Building an AI Provider System: The Strategy Pattern for Vision APIs (Part 1 of 3)

Built a swappable AI provider system for automatic image tagging using the Strategy pattern. Switch between OpenAI Vision, Google Vision, or mock providers with a single environment variable - zero code changes.

ai strategy-pattern architecture openai vision-api

TL;DR

Built a swappable AI provider system for automatic image tagging using the Strategy pattern. Switch between OpenAI Vision, Google Vision, or mock providers with a single environment variable - zero code changes. This 3-part series covers: (1) Provider architecture, (2) Manual→Automatic evolution, (3) Deployment debugging.

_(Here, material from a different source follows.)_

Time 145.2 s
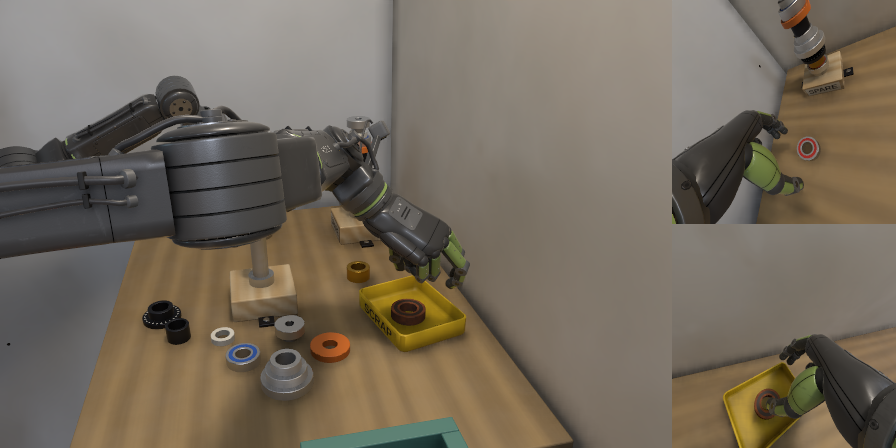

The Problem: Vendor Lock-In

When adding AI vision to Chitram, I faced a critical decision:

What if OpenAI raises prices tomorrow? What if Google Vision releases a better model next month? How do we test without burning money on API calls?

Most tutorials hardcode the provider:

# ❌ BAD: Locked into OpenAI
def tag_image(image_bytes: bytes) -> list[str]:
    openai_client = OpenAI(api_key=API_KEY)
    response = openai_client.vision.analyze(image_bytes)
    return response.tags

# Problem: Switching providers = rewriting this function everywhere

The pain:

  • Provider code scattered across the codebase
  • Changing providers requires code changes in multiple files
  • Testing requires real API calls (expensive)
  • No way to A/B test providers

The Solution: Strategy Pattern

Abstract the “what” (analyze image → get tags) from the “how” (OpenAI vs Google vs Mock).

Core idea: Define a common interface, implement it multiple ways, switch via configuration.

┌─────────────────────────────────────────────────────┐
│           Application Code (Caller)                 │
│   tags = await provider.analyze_image(bytes)       │
└────────────────────┬────────────────────────────────┘
                     │ depends on abstraction

         ┌─────────────────────────┐
         │  AITaggingProvider      │ ← Interface
         │  - analyze_image()      │
         └─────────────────────────┘

        ┌────────────┼────────────┐
        │            │            │
   ┌────▼────┐  ┌───▼────┐  ┌───▼─────┐
   │  Mock   │  │ OpenAI │  │ Google  │ ← Implementations
   │Provider │  │Provider│  │Provider │
   └─────────┘  └────────┘  └─────────┘

The Interface

# app/services/ai/base.py

from abc import ABC, abstractmethod
from dataclasses import dataclass

@dataclass
class AITag:
    """AI-generated tag with confidence score."""
    name: str              # Tag name (lowercase, normalized)
    confidence: int        # Confidence 0-100
    category: str | None   # Optional category (object, scene, color)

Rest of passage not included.